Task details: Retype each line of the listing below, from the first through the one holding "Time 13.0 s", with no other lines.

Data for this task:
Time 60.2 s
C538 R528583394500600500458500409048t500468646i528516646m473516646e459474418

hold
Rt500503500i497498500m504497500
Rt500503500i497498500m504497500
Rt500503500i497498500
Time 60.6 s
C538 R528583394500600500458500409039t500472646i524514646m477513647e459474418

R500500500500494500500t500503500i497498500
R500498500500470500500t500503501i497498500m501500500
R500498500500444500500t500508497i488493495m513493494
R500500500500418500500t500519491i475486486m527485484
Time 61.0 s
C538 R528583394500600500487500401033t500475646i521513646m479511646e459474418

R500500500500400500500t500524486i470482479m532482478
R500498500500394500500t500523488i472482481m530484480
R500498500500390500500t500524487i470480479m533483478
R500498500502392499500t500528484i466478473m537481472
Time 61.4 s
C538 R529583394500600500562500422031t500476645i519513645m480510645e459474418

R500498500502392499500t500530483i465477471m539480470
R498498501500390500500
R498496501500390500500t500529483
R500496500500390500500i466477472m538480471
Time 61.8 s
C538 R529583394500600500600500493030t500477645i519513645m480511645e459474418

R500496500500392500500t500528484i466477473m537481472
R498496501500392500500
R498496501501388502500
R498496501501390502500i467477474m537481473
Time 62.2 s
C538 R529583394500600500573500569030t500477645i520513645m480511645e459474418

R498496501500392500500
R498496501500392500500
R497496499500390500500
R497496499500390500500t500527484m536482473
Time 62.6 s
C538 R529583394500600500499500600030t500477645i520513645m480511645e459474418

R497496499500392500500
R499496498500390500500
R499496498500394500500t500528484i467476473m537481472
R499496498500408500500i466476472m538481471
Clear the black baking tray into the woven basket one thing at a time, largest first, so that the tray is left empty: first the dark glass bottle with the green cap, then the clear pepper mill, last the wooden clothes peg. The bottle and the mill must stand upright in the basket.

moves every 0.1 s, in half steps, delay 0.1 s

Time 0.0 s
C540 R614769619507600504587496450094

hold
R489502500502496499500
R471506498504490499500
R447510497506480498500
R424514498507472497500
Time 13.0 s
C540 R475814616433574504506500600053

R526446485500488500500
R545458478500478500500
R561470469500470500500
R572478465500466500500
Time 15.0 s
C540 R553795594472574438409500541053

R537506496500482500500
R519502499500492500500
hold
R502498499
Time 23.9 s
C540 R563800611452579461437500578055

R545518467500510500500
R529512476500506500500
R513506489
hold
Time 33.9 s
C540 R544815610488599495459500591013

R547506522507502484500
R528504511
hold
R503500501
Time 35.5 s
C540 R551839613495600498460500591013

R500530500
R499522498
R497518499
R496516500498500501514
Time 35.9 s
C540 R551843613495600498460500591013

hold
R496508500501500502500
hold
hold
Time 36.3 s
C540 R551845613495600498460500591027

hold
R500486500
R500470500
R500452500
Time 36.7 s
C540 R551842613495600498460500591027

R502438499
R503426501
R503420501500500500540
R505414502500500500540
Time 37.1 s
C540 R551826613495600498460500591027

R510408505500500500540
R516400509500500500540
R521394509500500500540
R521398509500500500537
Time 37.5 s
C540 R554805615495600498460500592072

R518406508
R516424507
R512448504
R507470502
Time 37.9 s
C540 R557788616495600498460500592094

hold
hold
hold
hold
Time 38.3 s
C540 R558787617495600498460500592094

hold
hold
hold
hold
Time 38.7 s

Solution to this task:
Time 60.2 s
C538 R528583394500600500458500409048t500468646i528516646m473516646e459474418

hold
Rt500503500i497498500m504497500
Rt500503500i497498500m504497500
Rt500503500i497498500
Time 60.6 s
C538 R528583394500600500458500409039t500472646i524514646m477513647e459474418

R500500500500494500500t500503500i497498500
R500498500500470500500t500503501i497498500m501500500
R500498500500444500500t500508497i488493495m513493494
R500500500500418500500t500519491i475486486m527485484
Time 61.0 s
C538 R528583394500600500487500401033t500475646i521513646m479511646e459474418

R500500500500400500500t500524486i470482479m532482478
R500498500500394500500t500523488i472482481m530484480
R500498500500390500500t500524487i470480479m533483478
R500498500502392499500t500528484i466478473m537481472
Time 61.4 s
C538 R529583394500600500562500422031t500476645i519513645m480510645e459474418

R500498500502392499500t500530483i465477471m539480470
R498498501500390500500
R498496501500390500500t500529483
R500496500500390500500i466477472m538480471
Time 61.8 s
C538 R529583394500600500600500493030t500477645i519513645m480511645e459474418

R500496500500392500500t500528484i466477473m537481472
R498496501500392500500
R498496501501388502500
R498496501501390502500i467477474m537481473
Time 62.2 s
C538 R529583394500600500573500569030t500477645i520513645m480511645e459474418

R498496501500392500500
R498496501500392500500
R497496499500390500500
R497496499500390500500t500527484m536482473
Time 62.6 s
C538 R529583394500600500499500600030t500477645i520513645m480511645e459474418

R497496499500392500500
R499496498500390500500
R499496498500394500500t500528484i467476473m537481472
R499496498500408500500i466476472m538481471
Clear the black baking tray into the woven basket one thing at a time, largest first, so that the tray is left empty: first the dark glass bottle with the green cap, then the clear pepper mill, last the wooden clothes peg. The bottle and the mill must stand upright in the basket.

moves every 0.1 s, in half steps, delay 0.1 s

Time 0.0 s
C540 R614769619507600504587496450094

hold
R489502500502496499500
R471506498504490499500
R447510497506480498500
R424514498507472497500
Time 13.0 s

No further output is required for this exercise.